À partir des notes accumulées clandestinement de 1933 à 1945, Victor Klemperer, linguiste juif vivant en Allemagne — et, à ce titre, triplement concerné — élabore une analyse critique du langage nazi. Premier bon point : la Langue du IIIe Reich ne dégage pas le parfum d’ennui qui entoure plus d’un ouvrage universitaire.

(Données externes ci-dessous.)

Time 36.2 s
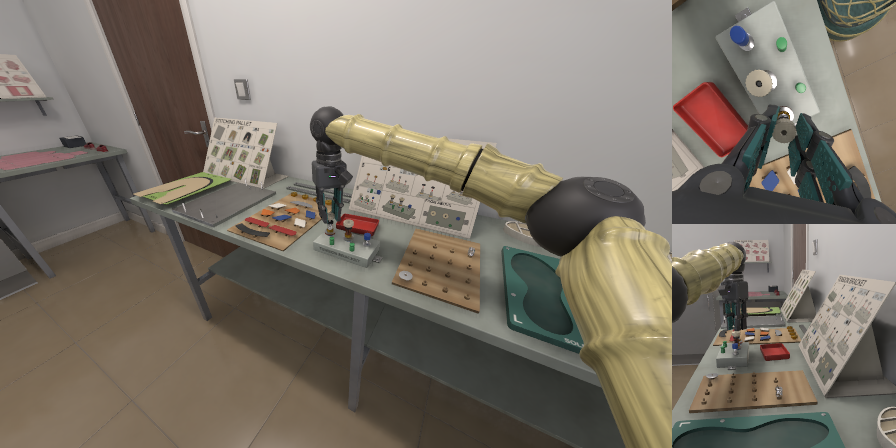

D’ailleurs ce n’est pas un ouvrage universitaire, bien qu’il en ait la rigueur : aux réflexions proprement linguistiques, totalement dépourvues du jargon qui les aurait rendues inaccessibles au profane, se mêlent des récits d’épisodes qui furent pour Klemperer la vie quotidienne, toujours en lien avec la question du langage.
Second atout : les remarques sont variées mais cohérentes. Suffisamment précises pour intéresser en tant que telles, formulées avec suffisamment de hauteur pour engager le lecteur à élargir lui-même la réflexion. Quitte à être discutables, mais en tout cas « stimulantes », comme on dit dans les recensions d’articles universitaires.
Une bonne traduction, qui aidera le semi-germanophone.